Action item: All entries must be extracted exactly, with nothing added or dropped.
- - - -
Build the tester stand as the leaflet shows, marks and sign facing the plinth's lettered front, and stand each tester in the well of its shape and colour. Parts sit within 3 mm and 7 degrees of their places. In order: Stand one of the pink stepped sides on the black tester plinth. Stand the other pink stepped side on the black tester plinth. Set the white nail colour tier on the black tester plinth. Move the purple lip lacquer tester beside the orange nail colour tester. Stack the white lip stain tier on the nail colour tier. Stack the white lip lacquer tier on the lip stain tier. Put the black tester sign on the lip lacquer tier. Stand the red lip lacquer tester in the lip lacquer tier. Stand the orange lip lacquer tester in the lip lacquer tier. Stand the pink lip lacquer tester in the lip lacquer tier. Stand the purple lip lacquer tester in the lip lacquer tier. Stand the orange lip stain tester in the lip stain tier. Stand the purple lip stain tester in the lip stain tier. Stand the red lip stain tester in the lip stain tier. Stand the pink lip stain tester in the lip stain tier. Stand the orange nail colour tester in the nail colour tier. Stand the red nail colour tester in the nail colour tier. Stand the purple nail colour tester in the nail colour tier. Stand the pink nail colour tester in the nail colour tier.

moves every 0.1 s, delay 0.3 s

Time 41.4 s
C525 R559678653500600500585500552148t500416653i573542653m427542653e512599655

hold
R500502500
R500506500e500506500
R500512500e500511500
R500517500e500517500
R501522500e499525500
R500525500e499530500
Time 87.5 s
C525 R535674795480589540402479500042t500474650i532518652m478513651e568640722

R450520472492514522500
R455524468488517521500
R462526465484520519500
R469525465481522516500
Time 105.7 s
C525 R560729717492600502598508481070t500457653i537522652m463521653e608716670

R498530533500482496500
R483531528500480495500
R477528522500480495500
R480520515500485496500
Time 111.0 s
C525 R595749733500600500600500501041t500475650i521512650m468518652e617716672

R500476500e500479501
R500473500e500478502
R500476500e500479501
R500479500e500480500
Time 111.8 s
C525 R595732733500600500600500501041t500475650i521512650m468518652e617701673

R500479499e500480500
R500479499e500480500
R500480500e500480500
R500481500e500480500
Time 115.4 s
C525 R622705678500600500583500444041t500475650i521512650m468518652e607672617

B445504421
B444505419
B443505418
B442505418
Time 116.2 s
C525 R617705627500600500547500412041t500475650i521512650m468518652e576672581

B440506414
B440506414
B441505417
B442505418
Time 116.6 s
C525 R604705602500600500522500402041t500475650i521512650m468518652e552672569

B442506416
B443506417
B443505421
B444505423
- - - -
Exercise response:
Build the tester stand as the leaflet shows, marks and sign facing the plinth's lettered front, and stand each tester in the well of its shape and colour. Parts sit within 3 mm and 7 degrees of their places. In order: Stand one of the pink stepped sides on the black tester plinth. Stand the other pink stepped side on the black tester plinth. Set the white nail colour tier on the black tester plinth. Move the purple lip lacquer tester beside the orange nail colour tester. Stack the white lip stain tier on the nail colour tier. Stack the white lip lacquer tier on the lip stain tier. Put the black tester sign on the lip lacquer tier. Stand the red lip lacquer tester in the lip lacquer tier. Stand the orange lip lacquer tester in the lip lacquer tier. Stand the pink lip lacquer tester in the lip lacquer tier. Stand the purple lip lacquer tester in the lip lacquer tier. Stand the orange lip stain tester in the lip stain tier. Stand the purple lip stain tester in the lip stain tier. Stand the red lip stain tester in the lip stain tier. Stand the pink lip stain tester in the lip stain tier. Stand the orange nail colour tester in the nail colour tier. Stand the red nail colour tester in the nail colour tier. Stand the purple nail colour tester in the nail colour tier. Stand the pink nail colour tester in the nail colour tier.

moves every 0.1 s, delay 0.3 s

Time 41.4 s
C525 R559678653500600500585500552148t500416653i573542653m427542653e512599655

hold
R500502500
R500506500e500506500
R500512500e500511500
R500517500e500517500
R501522500e499525500
R500525500e499530500
Time 87.5 s
C525 R535674795480589540402479500042t500474650i532518652m478513651e568640722

R450520472492514522500
R455524468488517521500
R462526465484520519500
R469525465481522516500
Time 105.7 s
C525 R560729717492600502598508481070t500457653i537522652m463521653e608716670

R498530533500482496500
R483531528500480495500
R477528522500480495500
R480520515500485496500
Time 111.0 s
C525 R595749733500600500600500501041t500475650i521512650m468518652e617716672

R500476500e500479501
R500473500e500478502
R500476500e500479501
R500479500e500480500
Time 111.8 s
C525 R595732733500600500600500501041t500475650i521512650m468518652e617701673

R500479499e500480500
R500479499e500480500
R500480500e500480500
R500481500e500480500
Time 115.4 s
C525 R622705678500600500583500444041t500475650i521512650m468518652e607672617

B445504421
B444505419
B443505418
B442505418
Time 116.2 s
C525 R617705627500600500547500412041t500475650i521512650m468518652e576672581

B440506414
B440506414
B441505417
B442505418
Time 116.6 s
C525 R604705602500600500522500402041t500475650i521512650m468518652e552672569

B442506416
B443506417
B443505421
B444505423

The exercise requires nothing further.